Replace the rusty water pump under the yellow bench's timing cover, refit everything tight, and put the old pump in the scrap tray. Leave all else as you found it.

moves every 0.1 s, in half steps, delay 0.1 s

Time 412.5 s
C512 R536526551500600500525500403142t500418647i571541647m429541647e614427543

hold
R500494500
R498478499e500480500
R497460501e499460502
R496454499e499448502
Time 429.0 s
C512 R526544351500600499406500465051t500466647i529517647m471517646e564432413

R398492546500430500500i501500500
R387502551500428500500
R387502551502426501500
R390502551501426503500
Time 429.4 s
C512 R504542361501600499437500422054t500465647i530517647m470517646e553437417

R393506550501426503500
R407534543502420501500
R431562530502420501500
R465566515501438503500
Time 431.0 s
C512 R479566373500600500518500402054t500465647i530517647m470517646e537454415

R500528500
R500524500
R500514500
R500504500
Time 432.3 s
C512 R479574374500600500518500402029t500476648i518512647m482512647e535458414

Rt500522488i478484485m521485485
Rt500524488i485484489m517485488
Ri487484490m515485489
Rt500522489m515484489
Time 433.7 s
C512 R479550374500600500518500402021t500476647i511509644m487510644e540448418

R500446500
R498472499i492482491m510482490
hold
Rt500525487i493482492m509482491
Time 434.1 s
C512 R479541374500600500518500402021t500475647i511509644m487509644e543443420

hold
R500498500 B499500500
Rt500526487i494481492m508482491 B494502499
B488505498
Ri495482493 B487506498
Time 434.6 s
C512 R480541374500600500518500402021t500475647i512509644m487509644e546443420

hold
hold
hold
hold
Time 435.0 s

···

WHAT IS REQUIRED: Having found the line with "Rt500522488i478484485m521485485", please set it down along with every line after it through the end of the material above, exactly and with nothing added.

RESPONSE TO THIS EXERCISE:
Rt500522488i478484485m521485485
Rt500524488i485484489m517485488
Ri487484490m515485489
Rt500522489m515484489
Time 433.7 s
C512 R479550374500600500518500402021t500476647i511509644m487510644e540448418

R500446500
R498472499i492482491m510482490
hold
Rt500525487i493482492m509482491
Time 434.1 s
C512 R479541374500600500518500402021t500475647i511509644m487509644e543443420

hold
R500498500 B499500500
Rt500526487i494481492m508482491 B494502499
B488505498
Ri495482493 B487506498
Time 434.6 s
C512 R480541374500600500518500402021t500475647i512509644m487509644e546443420

hold
hold
hold
hold
Time 435.0 s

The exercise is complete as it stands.